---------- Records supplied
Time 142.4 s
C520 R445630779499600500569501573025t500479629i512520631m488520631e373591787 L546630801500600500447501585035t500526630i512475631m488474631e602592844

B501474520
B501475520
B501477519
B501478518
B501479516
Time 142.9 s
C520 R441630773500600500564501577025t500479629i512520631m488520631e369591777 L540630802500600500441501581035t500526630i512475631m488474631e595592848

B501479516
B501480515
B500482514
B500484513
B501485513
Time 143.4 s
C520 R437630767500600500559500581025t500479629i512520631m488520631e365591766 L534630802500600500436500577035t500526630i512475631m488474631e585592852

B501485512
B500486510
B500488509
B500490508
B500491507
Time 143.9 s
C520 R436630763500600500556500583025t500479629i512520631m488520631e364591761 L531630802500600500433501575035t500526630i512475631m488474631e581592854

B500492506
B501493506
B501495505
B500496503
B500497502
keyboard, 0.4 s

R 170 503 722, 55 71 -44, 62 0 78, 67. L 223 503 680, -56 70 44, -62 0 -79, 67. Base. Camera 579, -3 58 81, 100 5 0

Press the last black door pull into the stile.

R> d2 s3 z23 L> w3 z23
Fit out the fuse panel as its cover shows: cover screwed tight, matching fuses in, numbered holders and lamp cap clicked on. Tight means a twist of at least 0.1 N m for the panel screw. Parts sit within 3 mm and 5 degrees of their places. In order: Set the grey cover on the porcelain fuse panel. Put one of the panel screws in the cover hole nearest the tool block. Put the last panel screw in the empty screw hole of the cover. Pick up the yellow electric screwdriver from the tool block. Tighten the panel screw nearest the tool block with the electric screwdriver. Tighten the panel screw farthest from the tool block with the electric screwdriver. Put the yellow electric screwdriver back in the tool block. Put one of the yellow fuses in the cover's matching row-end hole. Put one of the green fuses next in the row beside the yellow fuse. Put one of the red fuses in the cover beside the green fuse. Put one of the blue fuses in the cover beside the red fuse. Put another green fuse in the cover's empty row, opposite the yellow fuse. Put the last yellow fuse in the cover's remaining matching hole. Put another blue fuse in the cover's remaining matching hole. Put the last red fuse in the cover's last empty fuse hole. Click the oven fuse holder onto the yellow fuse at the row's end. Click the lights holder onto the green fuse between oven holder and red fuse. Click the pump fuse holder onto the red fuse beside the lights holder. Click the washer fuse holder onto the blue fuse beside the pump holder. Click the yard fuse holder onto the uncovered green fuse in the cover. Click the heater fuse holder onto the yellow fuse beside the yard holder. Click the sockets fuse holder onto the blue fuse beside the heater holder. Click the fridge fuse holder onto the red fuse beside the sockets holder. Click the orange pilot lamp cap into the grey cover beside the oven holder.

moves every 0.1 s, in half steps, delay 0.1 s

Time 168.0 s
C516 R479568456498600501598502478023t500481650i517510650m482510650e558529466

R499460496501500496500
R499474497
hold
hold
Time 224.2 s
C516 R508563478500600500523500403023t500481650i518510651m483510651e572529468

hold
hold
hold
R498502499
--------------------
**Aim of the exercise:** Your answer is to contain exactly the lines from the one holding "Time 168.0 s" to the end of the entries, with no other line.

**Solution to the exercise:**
Time 168.0 s
C516 R479568456498600501598502478023t500481650i517510650m482510650e558529466

R499460496501500496500
R499474497
hold
hold
Time 224.2 s
C516 R508563478500600500523500403023t500481650i518510651m483510651e572529468

hold
hold
hold
R498502499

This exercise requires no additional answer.